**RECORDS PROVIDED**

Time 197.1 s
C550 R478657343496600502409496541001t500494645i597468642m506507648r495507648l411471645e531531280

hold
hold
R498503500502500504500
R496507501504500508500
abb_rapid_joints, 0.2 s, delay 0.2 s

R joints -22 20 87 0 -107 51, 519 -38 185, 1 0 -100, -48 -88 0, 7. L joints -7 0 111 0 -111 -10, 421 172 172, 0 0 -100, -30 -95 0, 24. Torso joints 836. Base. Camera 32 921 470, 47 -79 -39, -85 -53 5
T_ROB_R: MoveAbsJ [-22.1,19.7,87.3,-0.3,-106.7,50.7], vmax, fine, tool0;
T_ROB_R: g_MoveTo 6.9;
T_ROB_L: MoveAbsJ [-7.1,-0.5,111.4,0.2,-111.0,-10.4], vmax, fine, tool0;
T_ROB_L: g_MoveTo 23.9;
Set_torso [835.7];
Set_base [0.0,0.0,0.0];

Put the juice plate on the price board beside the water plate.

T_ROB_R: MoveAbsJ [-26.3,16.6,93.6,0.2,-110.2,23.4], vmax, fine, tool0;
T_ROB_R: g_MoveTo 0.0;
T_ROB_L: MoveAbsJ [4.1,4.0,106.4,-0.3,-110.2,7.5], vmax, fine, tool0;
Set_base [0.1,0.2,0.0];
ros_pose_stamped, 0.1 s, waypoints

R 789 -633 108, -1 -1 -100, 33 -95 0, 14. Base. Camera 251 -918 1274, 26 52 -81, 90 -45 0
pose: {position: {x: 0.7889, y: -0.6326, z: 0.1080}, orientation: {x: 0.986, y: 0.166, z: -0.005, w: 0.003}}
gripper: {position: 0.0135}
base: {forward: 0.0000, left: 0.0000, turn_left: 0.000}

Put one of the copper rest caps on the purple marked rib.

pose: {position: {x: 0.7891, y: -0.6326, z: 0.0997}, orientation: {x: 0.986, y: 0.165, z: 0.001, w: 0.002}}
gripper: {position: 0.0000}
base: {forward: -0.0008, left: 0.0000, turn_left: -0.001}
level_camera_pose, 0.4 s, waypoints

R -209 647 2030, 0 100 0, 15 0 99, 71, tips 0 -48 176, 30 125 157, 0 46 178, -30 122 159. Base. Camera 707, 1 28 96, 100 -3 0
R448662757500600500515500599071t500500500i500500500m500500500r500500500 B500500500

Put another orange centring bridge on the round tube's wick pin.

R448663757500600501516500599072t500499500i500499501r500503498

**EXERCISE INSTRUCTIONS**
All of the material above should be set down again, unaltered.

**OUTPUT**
Time 197.1 s
C550 R478657343496600502409496541001t500494645i597468642m506507648r495507648l411471645e531531280

hold
hold
R498503500502500504500
R496507501504500508500
abb_rapid_joints, 0.2 s, delay 0.2 s

R joints -22 20 87 0 -107 51, 519 -38 185, 1 0 -100, -48 -88 0, 7. L joints -7 0 111 0 -111 -10, 421 172 172, 0 0 -100, -30 -95 0, 24. Torso joints 836. Base. Camera 32 921 470, 47 -79 -39, -85 -53 5
T_ROB_R: MoveAbsJ [-22.1,19.7,87.3,-0.3,-106.7,50.7], vmax, fine, tool0;
T_ROB_R: g_MoveTo 6.9;
T_ROB_L: MoveAbsJ [-7.1,-0.5,111.4,0.2,-111.0,-10.4], vmax, fine, tool0;
T_ROB_L: g_MoveTo 23.9;
Set_torso [835.7];
Set_base [0.0,0.0,0.0];

Put the juice plate on the price board beside the water plate.

T_ROB_R: MoveAbsJ [-26.3,16.6,93.6,0.2,-110.2,23.4], vmax, fine, tool0;
T_ROB_R: g_MoveTo 0.0;
T_ROB_L: MoveAbsJ [4.1,4.0,106.4,-0.3,-110.2,7.5], vmax, fine, tool0;
Set_base [0.1,0.2,0.0];
ros_pose_stamped, 0.1 s, waypoints

R 789 -633 108, -1 -1 -100, 33 -95 0, 14. Base. Camera 251 -918 1274, 26 52 -81, 90 -45 0
pose: {position: {x: 0.7889, y: -0.6326, z: 0.1080}, orientation: {x: 0.986, y: 0.166, z: -0.005, w: 0.003}}
gripper: {position: 0.0135}
base: {forward: 0.0000, left: 0.0000, turn_left: 0.000}

Put one of the copper rest caps on the purple marked rib.

pose: {position: {x: 0.7891, y: -0.6326, z: 0.0997}, orientation: {x: 0.986, y: 0.165, z: 0.001, w: 0.002}}
gripper: {position: 0.0000}
base: {forward: -0.0008, left: 0.0000, turn_left: -0.001}
level_camera_pose, 0.4 s, waypoints

R -209 647 2030, 0 100 0, 15 0 99, 71, tips 0 -48 176, 30 125 157, 0 46 178, -30 122 159. Base. Camera 707, 1 28 96, 100 -3 0
R448662757500600500515500599071t500500500i500500500m500500500r500500500 B500500500

Put another orange centring bridge on the round tube's wick pin.

R448663757500600501516500599072t500499500i500499501r500503498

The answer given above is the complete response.